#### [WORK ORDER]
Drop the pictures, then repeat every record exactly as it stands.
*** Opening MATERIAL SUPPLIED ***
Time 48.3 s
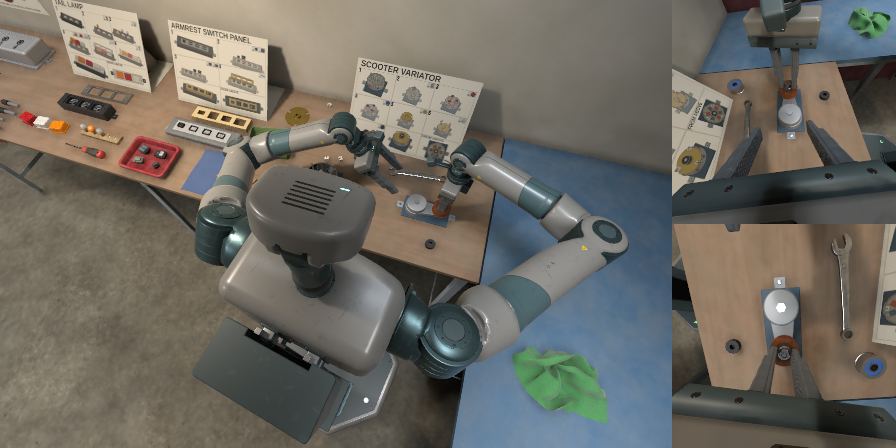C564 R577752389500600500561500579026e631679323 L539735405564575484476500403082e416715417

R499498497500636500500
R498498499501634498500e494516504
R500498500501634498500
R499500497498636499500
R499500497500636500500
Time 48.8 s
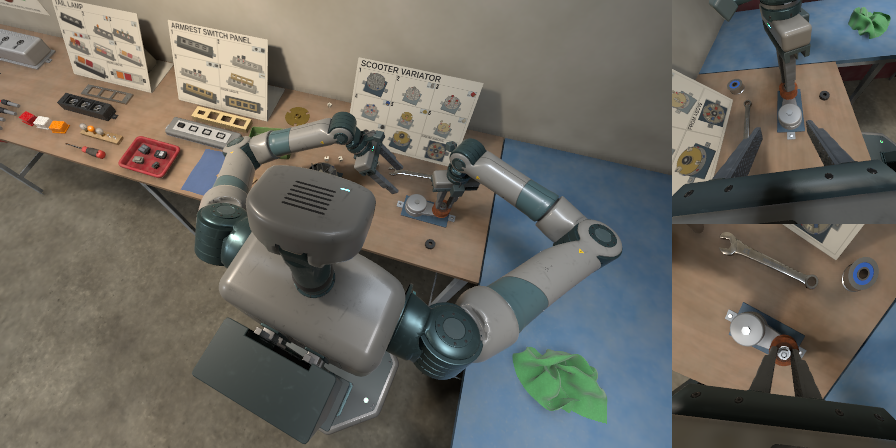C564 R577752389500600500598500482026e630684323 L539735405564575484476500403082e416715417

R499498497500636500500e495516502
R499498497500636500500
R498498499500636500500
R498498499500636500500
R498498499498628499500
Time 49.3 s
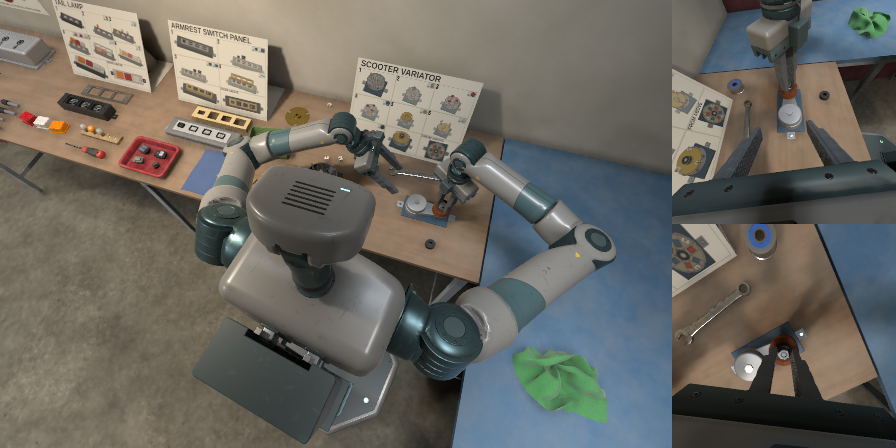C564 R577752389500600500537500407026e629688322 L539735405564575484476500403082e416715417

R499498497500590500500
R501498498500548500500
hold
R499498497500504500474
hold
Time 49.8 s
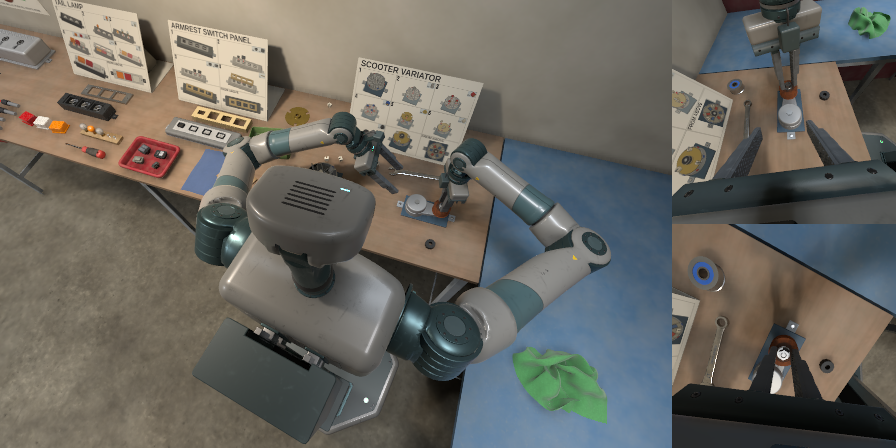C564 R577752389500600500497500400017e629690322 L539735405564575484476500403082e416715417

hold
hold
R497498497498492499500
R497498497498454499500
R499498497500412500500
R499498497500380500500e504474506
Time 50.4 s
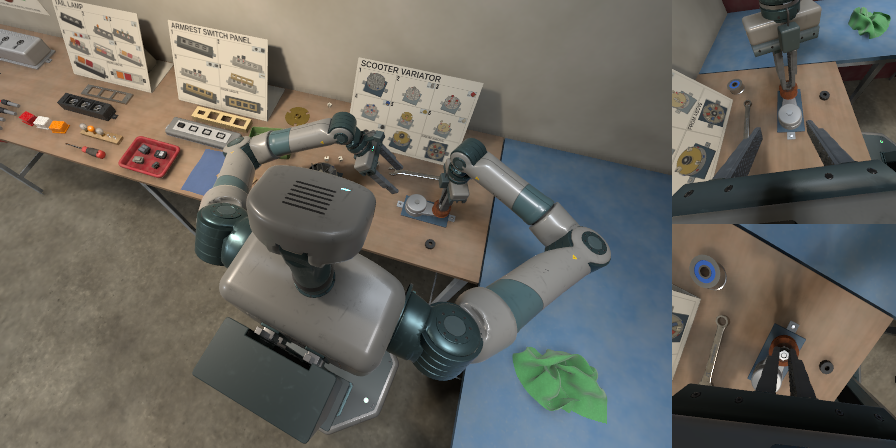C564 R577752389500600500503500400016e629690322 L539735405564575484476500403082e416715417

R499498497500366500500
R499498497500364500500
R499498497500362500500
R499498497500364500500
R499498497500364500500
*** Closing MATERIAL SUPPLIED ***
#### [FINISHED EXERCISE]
Time 48.3 s
C564 R577752389500600500561500579026e631679323 L539735405564575484476500403082e416715417

R499498497500636500500
R498498499501634498500e494516504
R500498500501634498500
R499500497498636499500
R499500497500636500500
Time 48.8 s
C564 R577752389500600500598500482026e630684323 L539735405564575484476500403082e416715417

R499498497500636500500e495516502
R499498497500636500500
R498498499500636500500
R498498499500636500500
R498498499498628499500
Time 49.3 s
C564 R577752389500600500537500407026e629688322 L539735405564575484476500403082e416715417

R499498497500590500500
R501498498500548500500
hold
R499498497500504500474
hold
Time 49.8 s
C564 R577752389500600500497500400017e629690322 L539735405564575484476500403082e416715417

hold
hold
R497498497498492499500
R497498497498454499500
R499498497500412500500
R499498497500380500500e504474506
Time 50.4 s
C564 R577752389500600500503500400016e629690322 L539735405564575484476500403082e416715417

R499498497500366500500
R499498497500364500500
R499498497500362500500
R499498497500364500500
R499498497500364500500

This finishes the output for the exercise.